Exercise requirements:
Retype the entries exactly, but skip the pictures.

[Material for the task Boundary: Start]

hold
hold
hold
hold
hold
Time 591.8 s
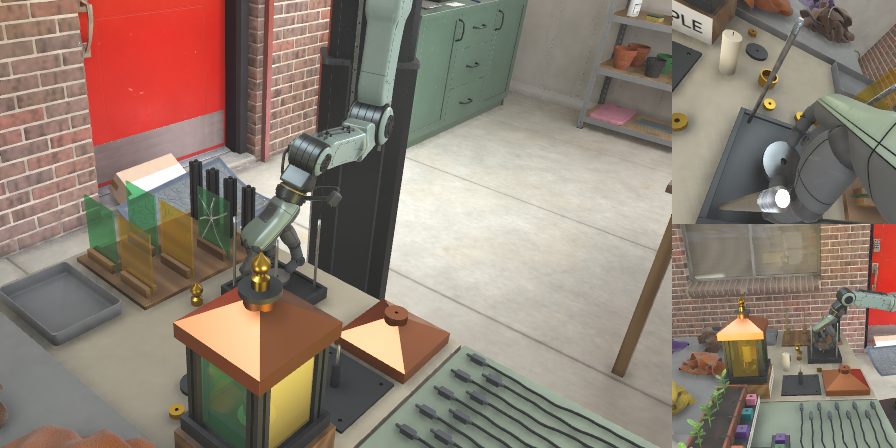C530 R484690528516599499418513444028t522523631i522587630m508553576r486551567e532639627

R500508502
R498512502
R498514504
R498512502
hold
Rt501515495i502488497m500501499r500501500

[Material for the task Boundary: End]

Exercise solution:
hold
hold
hold
hold
hold
Time 591.8 s
C530 R484690528516599499418513444028t522523631i522587630m508553576r486551567e532639627

R500508502
R498512502
R498514504
R498512502
hold
Rt501515495i502488497m500501499r500501500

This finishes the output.